United States Senator Howard Sutherland, of West Virginia, tells a story about a mountain youth who visited a recruiting office in the Senator’s State for the purpose of enlisting in the regular army. The examining physician found the young man as sound as a dollar, but that he had flat feet.

“I’m sorry,” said the physician, “but I’ll have to turn you down. You’ve got flat feet.”

The mountaineer looked sorrowful. “No way for me to git in it, then?” he inquired.

“I guess not. With those flat feet of yours you wouldn’t be able to march even five miles.”

The youth from the mountains studied a moment. Finally he said: “I’ll tell you why I hate this so darned bad. You see, I walked nigh on to one hundred and fifty miles over the mountains to git here, and gosh, how I hate to walk back!”

ONWARD, CHRISTIAN SOLDIER!

Two men went to the Y. M. C. A. director in one of the camps and said that they were in the habit of kneeling down and saying their prayers at home. What ought they to do here?

“Try it out,” was the advice.

They did; the second night two others in the barracks joined them; the third night a few more; gradually the number increased until considerably more than half the men resumed the habit of childhood and knelt by their cots in prayer before turning in.

A company captain in one of the cantonments the first evening his men stood at attention for retreat said: “Men, this is a serious business we are engaged in; it is fitting that we should pray about it.” There and then this Plattsburg Reserve officer made a simple and earnest prayer for the divine blessing upon their lives and their work. The impression upon the men was described as tremendous. Such incidents indicate the general spirit of the new armies.

WHO WAS THE JOKE ON?

They are telling the story in London taprooms of a German soldier who laughed uproariously all the time he was being flogged. When the officer, at the end, inquired the cause of the private’s mirth, the latter broke into a fresh fit of laughter and cried:

“Why, I’m the wrong man!”

REAL YANKEE LANGUAGE

A French soldier who came proudly up to an American in a certain headquarters town the other day asked:

“You spik French?”

“Nope,” answered the American, “not yet.”

The Frenchman smiled complacently.

“Aye spik Eengleesh,” he said.
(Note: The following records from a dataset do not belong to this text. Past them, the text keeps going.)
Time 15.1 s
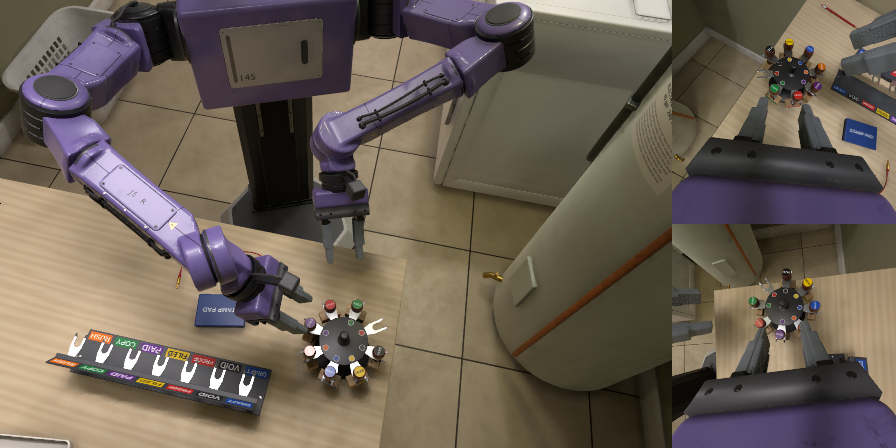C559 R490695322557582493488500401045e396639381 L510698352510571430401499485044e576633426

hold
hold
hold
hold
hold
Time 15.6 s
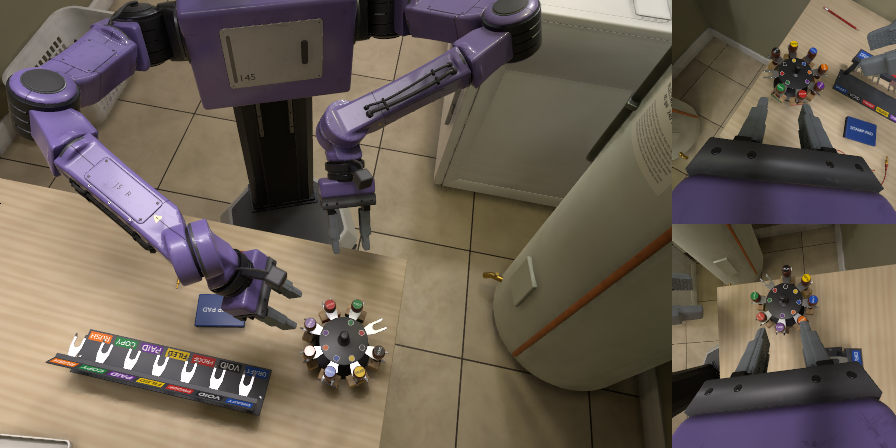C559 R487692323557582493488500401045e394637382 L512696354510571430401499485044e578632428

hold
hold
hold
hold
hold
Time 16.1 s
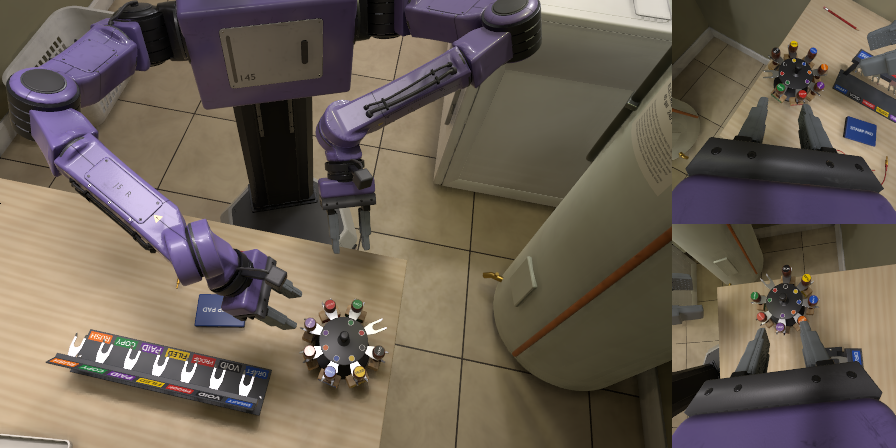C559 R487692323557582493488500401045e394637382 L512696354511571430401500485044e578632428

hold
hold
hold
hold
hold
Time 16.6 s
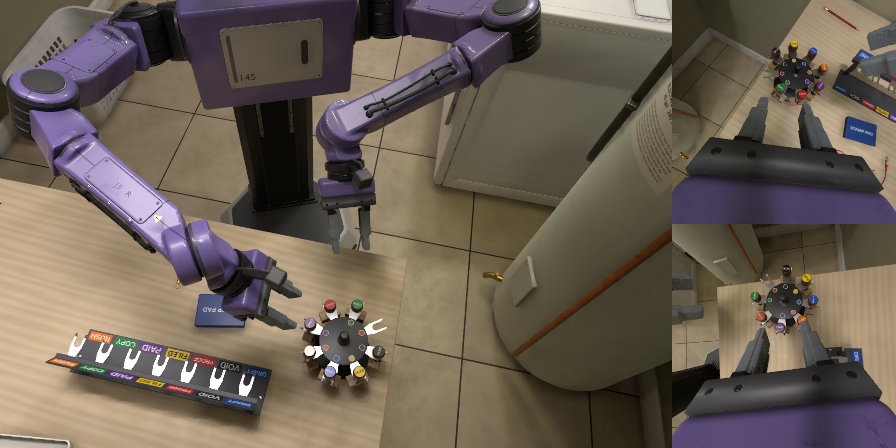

The American grinned and the Frenchman looked about for some means to show his prowess in the foreign tongue. At that moment a French girl, very neat and trim in her peaked hat, long coat, and high laced boots, came along. The Frenchman jerked his head toward her, looked knowingly at the American, and said triumphantly: “Chicken.”

The American roared.

“Shake,” he said, extending his hand. “You don’t speak English; you speak American.”